NEW YORK, May 16, 2019 /PRNewswire/ -- AGBA Acquisition Limited (NASDAQ: AGBAU) ("AGBA" or the "Company"), a company formed for the purpose of effecting a merger, share exchange, asset acquisition, share purchase, reorganization or similar business combination with one or more businesses or entities, announced today the closing of its previously announced initial public offering of 4,600,000 shares of units which includes 600,000 units from the full exercise of the underwriters' option to purchase additional securities to cover over-allotments.
The Company's units commenced trading on Tuesday, May 14, 2019 on The NASDAQ Capital Market ("NASDAQ") under the symbol "AGBAU." Each unit consists of one ordinary share, one warrant to purchase one-half of one ordinary share at a price of $11.50 per whole share, and one right to receive one-tenth of one ordinary share upon the consummation of the Company's initial business combination. Once the securities comprising the units begin separate trading, the ordinary shares, rights and warrants are expected to be listed on NASDAQ under the symbols "AGBA," "AGBAR," and "AGBAW," respectively.
Maxim Group LLC acted as sole book running manager in the offering.
A registration statement relating to these securities was declared effective by the Securities and Exchange Commission on May 14, 2019. The offering is being made only by means of a prospectus, copies of which may be obtained by contacting Maxim Group LLC, 405 Lexington Avenue, New York, New York 10174. Copies of the registration statement can be accessed through the SEC's website at www.sec.gov.
This press release shall not constitute an offer to sell or a solicitation of an offer to buy, nor shall there be any sale of these securities in any state or jurisdiction in which such offer, solicitation or sale would be unlawful prior to registration or qualification under the securities laws of any such state or jurisdiction.
About AGBA Acquisition Limited
AGBA Acquisition Limited is a British Virgin Islands company incorporated as a blank check company for the purpose of entering into a merger, share exchange, asset acquisition, share purchase, recapitalization, reorganization or similar business combination with one or more businesses or entities. The Company's efforts to identify a prospective target business will not be limited to a particular industry or geographic region, although the Company intends to focus on operating businesses in the healthcare, education, entertainment and financial services sectors that have their principal operations in China.

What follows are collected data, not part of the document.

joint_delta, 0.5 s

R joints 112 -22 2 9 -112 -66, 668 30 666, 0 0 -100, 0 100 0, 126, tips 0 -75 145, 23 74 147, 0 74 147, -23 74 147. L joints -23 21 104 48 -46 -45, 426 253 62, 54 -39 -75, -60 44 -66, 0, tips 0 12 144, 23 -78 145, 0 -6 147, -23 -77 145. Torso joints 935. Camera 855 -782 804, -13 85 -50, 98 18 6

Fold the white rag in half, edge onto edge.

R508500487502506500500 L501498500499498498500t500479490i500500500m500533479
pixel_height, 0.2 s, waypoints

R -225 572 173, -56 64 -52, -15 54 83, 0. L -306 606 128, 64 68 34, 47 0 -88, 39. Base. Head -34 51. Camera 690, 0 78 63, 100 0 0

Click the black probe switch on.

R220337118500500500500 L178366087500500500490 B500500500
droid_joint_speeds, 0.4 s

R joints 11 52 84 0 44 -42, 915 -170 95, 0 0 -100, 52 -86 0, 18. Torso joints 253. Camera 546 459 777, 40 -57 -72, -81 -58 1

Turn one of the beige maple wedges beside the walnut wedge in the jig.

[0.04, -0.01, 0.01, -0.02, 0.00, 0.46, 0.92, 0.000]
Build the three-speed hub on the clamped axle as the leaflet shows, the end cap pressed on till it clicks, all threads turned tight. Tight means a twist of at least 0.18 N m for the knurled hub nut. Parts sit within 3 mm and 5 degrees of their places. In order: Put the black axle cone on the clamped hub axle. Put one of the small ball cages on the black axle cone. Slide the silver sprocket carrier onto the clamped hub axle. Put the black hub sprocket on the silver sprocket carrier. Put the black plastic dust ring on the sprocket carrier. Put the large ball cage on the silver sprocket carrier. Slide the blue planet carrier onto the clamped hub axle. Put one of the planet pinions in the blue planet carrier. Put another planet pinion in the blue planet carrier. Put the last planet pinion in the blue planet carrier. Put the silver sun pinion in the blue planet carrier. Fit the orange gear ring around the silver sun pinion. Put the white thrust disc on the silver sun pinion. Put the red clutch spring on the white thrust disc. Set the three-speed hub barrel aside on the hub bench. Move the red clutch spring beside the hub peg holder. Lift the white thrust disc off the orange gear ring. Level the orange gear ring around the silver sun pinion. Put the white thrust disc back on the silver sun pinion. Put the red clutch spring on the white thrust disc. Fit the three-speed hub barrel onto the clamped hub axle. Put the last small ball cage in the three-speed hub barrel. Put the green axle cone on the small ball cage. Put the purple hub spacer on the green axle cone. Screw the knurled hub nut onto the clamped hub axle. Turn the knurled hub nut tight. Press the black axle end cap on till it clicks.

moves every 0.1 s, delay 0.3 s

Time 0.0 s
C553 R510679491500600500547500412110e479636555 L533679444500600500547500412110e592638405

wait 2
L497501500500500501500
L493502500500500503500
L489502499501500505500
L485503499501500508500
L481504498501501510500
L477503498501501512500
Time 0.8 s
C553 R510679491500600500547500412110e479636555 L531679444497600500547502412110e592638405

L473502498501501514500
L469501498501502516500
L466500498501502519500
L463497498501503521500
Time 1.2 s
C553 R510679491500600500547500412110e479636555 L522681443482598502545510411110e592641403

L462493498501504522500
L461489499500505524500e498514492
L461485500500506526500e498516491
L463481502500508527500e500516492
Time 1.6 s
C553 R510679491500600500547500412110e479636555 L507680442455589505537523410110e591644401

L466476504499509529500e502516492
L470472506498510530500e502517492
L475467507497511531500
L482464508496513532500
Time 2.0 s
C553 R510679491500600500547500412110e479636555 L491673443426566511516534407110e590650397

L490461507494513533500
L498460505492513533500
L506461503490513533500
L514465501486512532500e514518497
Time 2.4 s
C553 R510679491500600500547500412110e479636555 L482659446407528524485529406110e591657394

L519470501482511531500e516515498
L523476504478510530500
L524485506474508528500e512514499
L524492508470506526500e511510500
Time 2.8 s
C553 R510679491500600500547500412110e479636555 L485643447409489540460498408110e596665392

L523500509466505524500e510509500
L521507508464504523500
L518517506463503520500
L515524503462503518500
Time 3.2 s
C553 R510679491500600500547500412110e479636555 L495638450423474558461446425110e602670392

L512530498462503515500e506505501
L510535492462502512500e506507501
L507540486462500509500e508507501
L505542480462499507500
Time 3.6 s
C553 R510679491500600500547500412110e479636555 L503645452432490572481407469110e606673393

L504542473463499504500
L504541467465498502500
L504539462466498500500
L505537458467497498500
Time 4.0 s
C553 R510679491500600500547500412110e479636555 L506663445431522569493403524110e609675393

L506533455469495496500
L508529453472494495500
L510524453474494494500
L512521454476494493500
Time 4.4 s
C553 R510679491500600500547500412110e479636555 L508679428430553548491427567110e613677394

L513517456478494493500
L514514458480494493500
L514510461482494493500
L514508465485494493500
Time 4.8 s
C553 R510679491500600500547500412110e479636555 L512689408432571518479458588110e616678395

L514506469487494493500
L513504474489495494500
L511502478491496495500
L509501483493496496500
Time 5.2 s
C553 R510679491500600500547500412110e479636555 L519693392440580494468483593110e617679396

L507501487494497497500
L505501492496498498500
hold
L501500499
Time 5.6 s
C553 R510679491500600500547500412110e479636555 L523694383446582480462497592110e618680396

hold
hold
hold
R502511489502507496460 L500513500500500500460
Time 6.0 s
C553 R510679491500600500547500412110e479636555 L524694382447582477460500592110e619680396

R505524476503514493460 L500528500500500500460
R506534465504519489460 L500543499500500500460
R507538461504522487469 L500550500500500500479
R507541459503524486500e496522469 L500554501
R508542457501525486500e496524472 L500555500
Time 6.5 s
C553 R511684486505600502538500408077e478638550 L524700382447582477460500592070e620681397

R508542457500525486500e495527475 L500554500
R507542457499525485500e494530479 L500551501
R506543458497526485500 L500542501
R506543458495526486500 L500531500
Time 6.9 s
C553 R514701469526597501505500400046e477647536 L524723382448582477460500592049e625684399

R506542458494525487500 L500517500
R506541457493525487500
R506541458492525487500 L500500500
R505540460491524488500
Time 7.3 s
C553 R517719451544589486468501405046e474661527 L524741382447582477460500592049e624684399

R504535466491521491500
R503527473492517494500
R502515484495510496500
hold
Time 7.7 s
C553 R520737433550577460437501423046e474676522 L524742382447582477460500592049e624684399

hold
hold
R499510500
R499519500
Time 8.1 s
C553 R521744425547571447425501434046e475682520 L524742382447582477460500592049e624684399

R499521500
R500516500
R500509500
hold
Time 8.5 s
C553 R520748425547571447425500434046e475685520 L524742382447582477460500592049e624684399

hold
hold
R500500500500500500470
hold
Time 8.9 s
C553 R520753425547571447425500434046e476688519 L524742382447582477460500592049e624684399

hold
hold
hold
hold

Forward Looking Statements
This press release includes forward-looking statements that involve risks and uncertainties. Forward looking statements are statements that are not historical facts. Such forward-looking statements, including the successful consummation of the Company's initial public offering, are subject to risks and uncertainties, which could cause actual results to differ from the forward looking statements. The Company expressly disclaims any obligations or undertaking to release publicly any updates or revisions to any forward-looking statements contained herein to reflect any change in the Company's expectations with respect thereto or any change in events, conditions or circumstances on which any statement is based.